The grounds were landscaped according to the plans of Humphrey Repton. He created the serpentine pond with the bathhouse and gazebo and planted horse chestnuts to mask or frame the mid-18th century stables, to which he added an octagonal cupola. A shrubbery walk with serpentining paths was planted east of the house and a balancing shrubbery belt to the west is probably part of Repton's plan; the Cedar of Lebanon was planted as a central feature of the lawn. By 1805 the gardens were sufficiently advanced to be illustrated in Peacock's Polite Repository.

Langtons was given to Hornchurch Urban District Council by Varco Williams and his daughter in 1929, under the condition that the building must be kept as it was and used for council purposes and that the six acres (24,000 m^{2}) of grounds remain open to the public. The gardens, one of the surviving historic landscapes serve as one of the parks and open spaces in Havering. The Fielders Sports Ground, north of the site, was once also part of the gardens and was used as a venue for first-class cricket. The building housed the council offices until the council was abolished in 1965 and Havering London Borough Council, based in Romford, was created.

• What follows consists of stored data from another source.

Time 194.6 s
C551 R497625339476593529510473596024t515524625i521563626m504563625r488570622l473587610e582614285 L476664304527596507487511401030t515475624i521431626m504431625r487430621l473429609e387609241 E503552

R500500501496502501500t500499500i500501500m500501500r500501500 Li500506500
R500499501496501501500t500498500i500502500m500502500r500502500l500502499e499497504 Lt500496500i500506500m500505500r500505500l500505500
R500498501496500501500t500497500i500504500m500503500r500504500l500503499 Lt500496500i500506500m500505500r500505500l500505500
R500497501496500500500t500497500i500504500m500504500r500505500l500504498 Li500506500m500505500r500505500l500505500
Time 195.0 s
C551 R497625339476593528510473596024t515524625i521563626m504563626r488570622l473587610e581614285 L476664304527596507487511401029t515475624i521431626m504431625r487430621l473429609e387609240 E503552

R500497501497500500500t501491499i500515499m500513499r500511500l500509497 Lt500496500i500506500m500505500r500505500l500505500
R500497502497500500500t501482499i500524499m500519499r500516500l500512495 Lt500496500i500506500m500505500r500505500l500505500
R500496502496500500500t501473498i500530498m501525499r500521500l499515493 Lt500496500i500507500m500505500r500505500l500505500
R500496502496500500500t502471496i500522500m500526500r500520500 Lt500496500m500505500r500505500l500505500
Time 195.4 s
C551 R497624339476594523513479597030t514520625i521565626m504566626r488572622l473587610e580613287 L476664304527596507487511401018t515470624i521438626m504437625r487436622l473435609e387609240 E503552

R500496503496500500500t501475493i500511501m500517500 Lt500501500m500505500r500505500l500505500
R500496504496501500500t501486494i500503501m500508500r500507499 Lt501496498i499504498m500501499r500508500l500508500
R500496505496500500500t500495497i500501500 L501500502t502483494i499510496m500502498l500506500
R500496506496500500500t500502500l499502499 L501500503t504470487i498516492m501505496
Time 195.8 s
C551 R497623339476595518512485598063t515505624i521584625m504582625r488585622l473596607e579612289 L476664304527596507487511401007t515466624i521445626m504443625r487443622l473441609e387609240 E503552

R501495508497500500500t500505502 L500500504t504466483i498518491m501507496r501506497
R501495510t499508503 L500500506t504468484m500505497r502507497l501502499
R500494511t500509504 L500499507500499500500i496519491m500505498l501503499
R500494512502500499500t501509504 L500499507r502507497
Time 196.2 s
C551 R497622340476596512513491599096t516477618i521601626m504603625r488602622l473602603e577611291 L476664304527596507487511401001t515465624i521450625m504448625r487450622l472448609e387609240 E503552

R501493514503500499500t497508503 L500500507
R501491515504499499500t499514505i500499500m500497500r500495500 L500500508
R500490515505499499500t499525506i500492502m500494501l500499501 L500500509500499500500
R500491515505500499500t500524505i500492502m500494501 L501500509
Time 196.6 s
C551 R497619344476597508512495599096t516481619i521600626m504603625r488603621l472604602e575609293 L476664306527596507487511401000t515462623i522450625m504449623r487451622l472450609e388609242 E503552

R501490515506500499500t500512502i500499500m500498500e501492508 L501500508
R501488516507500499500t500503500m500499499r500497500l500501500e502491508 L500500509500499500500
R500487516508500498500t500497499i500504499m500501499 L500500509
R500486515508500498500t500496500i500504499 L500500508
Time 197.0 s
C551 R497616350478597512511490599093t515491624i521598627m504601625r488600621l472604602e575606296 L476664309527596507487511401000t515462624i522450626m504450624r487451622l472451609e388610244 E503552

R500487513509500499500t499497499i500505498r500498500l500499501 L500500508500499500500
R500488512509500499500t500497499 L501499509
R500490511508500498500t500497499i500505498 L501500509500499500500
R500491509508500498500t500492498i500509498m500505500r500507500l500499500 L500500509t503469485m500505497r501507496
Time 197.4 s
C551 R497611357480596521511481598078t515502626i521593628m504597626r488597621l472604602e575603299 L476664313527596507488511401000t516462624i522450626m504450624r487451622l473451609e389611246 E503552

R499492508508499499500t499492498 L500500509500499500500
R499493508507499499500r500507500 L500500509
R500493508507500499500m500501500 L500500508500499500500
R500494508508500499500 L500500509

In 2016 the gardens were extensively restored adding many new features such as a Victorian greenhouse, ornamental bridge, entrance pillars, cobbled stable yard and new tea room.

==Havering register office==
Langtons House is used as a register office and function rooms, and has become a popular venue for weddings. Due to an administration error it was found to be unlicensed from October 2004 to March 2005 with 193 marriages affected. Despite the error, all were later found by the High Court to be legally valid.